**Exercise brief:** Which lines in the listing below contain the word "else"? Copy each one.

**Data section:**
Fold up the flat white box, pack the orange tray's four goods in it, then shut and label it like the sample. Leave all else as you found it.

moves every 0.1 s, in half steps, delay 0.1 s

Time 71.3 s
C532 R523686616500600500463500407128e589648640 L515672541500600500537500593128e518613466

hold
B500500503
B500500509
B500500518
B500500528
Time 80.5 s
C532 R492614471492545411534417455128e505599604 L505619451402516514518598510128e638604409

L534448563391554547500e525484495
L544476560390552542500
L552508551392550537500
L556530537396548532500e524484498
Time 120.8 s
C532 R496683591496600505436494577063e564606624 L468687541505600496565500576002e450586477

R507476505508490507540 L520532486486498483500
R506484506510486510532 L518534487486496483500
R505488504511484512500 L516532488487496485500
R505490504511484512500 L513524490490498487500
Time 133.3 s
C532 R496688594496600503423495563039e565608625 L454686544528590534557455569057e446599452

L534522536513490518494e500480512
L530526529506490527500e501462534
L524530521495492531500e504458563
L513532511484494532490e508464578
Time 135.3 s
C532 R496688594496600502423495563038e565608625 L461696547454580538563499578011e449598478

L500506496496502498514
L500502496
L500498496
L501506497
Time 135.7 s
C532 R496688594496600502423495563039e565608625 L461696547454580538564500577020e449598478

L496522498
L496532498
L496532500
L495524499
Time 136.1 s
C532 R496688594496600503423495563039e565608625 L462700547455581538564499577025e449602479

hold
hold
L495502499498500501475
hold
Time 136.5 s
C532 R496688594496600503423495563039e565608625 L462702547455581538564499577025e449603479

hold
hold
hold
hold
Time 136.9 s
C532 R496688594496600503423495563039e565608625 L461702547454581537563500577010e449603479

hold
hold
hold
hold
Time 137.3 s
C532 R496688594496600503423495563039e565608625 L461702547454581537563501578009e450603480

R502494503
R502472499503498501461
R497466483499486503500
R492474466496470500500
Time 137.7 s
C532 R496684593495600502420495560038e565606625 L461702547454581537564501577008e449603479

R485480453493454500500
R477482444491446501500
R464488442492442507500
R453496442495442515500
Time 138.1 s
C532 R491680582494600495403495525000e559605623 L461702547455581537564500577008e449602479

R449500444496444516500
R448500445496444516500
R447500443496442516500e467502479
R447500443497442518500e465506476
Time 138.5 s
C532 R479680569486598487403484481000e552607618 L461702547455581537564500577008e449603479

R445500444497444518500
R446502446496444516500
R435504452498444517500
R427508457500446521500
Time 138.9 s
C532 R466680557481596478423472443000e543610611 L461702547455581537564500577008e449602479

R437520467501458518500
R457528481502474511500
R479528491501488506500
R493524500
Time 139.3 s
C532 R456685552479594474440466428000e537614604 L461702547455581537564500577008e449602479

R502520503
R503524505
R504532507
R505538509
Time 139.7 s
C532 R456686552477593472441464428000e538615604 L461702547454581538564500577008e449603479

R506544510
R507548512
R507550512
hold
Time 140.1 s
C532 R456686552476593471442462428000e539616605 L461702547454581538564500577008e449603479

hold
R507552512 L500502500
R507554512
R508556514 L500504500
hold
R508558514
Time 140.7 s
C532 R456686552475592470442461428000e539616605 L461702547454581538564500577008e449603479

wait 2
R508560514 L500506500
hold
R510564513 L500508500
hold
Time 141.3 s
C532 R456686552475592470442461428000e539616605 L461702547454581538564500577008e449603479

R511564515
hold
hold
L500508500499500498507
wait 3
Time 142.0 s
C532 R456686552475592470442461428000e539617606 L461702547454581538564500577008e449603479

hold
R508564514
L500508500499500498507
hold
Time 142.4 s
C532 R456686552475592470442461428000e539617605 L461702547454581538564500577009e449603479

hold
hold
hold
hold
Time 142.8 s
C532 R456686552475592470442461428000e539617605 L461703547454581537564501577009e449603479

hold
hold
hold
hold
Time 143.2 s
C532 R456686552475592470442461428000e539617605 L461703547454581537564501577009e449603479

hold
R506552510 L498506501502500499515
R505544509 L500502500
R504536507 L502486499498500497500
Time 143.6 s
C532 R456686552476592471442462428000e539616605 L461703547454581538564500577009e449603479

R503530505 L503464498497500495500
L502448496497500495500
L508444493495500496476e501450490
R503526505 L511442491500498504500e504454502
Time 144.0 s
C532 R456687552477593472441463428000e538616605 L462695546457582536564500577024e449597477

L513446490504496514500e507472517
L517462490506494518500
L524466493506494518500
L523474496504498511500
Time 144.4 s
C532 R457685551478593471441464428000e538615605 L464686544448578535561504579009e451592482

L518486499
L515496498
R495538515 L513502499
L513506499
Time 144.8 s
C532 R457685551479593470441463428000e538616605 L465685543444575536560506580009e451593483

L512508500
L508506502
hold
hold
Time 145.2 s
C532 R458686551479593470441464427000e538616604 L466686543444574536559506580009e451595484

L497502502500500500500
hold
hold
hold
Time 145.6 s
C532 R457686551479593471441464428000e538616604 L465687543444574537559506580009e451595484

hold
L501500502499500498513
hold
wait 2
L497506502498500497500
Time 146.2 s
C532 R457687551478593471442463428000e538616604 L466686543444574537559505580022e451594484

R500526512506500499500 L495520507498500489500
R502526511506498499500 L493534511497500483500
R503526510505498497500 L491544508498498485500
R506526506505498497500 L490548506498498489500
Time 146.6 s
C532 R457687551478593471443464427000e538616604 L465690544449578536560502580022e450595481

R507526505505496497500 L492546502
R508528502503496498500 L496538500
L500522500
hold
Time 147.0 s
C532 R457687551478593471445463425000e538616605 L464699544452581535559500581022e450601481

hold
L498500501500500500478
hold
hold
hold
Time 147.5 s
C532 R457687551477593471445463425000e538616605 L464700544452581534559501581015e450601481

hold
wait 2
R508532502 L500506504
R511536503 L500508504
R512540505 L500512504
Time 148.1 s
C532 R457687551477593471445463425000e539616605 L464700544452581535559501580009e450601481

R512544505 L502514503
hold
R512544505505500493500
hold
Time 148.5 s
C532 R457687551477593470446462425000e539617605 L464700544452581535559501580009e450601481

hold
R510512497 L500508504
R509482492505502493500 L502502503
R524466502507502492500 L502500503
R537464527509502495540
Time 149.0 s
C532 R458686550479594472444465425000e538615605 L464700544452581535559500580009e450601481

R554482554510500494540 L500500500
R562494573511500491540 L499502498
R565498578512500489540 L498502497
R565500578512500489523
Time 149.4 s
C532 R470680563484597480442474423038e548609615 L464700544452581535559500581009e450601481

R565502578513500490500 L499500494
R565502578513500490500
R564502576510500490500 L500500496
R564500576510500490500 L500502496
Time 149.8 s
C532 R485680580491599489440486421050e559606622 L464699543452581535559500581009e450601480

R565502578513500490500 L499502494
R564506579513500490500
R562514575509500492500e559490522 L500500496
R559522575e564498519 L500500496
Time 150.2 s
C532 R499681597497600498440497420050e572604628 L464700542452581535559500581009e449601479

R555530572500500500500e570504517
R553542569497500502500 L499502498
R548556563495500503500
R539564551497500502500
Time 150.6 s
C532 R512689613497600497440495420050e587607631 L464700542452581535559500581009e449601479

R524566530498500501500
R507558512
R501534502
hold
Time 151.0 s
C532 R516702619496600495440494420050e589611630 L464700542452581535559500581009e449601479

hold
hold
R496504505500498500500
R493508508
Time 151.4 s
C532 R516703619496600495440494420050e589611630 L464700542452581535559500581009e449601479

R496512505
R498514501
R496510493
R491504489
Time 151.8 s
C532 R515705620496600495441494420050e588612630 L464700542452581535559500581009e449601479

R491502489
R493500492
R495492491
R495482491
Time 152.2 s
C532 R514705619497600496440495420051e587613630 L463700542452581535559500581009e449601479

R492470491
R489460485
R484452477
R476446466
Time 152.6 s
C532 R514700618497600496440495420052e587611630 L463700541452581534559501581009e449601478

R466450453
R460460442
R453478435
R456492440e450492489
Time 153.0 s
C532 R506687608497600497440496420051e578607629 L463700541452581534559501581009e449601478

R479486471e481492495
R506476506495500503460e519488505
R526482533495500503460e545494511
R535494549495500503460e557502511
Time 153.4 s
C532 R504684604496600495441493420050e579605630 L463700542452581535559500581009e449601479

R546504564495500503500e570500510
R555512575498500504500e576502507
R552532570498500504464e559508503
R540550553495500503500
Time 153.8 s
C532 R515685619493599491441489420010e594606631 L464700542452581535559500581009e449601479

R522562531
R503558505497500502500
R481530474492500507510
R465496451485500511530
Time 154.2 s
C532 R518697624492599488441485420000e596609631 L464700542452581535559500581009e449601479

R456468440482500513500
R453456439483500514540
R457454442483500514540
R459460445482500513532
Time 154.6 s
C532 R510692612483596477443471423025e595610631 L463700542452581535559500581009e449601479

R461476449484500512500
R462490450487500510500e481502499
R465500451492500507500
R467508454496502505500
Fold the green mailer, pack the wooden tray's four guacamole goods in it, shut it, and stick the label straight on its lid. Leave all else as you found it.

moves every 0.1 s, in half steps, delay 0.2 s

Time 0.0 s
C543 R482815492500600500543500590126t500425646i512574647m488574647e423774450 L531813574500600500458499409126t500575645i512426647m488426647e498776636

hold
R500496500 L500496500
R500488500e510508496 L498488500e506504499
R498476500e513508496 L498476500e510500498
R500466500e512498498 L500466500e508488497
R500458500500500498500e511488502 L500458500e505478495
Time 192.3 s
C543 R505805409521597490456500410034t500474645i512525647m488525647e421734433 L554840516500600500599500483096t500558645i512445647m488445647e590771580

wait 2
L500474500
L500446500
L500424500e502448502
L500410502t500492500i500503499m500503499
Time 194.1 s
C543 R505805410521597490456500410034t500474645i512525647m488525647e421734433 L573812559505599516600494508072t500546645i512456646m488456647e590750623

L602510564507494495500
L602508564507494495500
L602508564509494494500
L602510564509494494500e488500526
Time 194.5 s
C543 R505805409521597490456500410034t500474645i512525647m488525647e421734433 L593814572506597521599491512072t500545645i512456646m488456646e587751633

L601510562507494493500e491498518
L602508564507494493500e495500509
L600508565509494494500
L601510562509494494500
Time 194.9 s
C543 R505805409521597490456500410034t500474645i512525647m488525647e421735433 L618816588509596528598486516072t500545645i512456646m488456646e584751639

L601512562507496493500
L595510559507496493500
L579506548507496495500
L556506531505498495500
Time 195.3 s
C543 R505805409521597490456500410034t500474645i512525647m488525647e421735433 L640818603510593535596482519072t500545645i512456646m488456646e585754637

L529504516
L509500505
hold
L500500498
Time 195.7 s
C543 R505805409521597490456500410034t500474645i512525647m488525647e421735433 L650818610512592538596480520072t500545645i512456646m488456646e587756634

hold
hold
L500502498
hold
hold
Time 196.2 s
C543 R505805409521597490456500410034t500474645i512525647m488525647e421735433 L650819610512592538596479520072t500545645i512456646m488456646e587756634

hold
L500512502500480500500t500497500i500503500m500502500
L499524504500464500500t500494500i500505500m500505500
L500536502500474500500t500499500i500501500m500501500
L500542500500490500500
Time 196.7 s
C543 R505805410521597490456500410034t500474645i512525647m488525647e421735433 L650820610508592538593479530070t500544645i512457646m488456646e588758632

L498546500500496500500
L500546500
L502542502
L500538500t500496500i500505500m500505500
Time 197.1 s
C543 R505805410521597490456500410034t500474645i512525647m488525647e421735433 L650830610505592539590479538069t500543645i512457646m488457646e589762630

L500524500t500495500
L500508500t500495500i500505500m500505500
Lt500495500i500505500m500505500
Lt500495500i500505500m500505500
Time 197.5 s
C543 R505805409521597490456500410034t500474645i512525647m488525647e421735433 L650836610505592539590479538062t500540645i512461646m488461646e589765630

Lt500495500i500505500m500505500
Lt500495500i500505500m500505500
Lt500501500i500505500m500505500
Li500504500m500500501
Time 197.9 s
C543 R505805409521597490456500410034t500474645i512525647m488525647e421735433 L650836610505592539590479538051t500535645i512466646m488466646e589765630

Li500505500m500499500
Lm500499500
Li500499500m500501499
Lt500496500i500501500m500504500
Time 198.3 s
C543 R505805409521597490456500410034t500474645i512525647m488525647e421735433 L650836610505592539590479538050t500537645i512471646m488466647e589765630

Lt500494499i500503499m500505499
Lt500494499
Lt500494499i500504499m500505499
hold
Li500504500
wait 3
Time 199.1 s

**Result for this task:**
Fold up the flat white box, pack the orange tray's four goods in it, then shut and label it like the sample. Leave all else as you found it.
Fold the green mailer, pack the wooden tray's four guacamole goods in it, shut it, and stick the label straight on its lid. Leave all else as you found it.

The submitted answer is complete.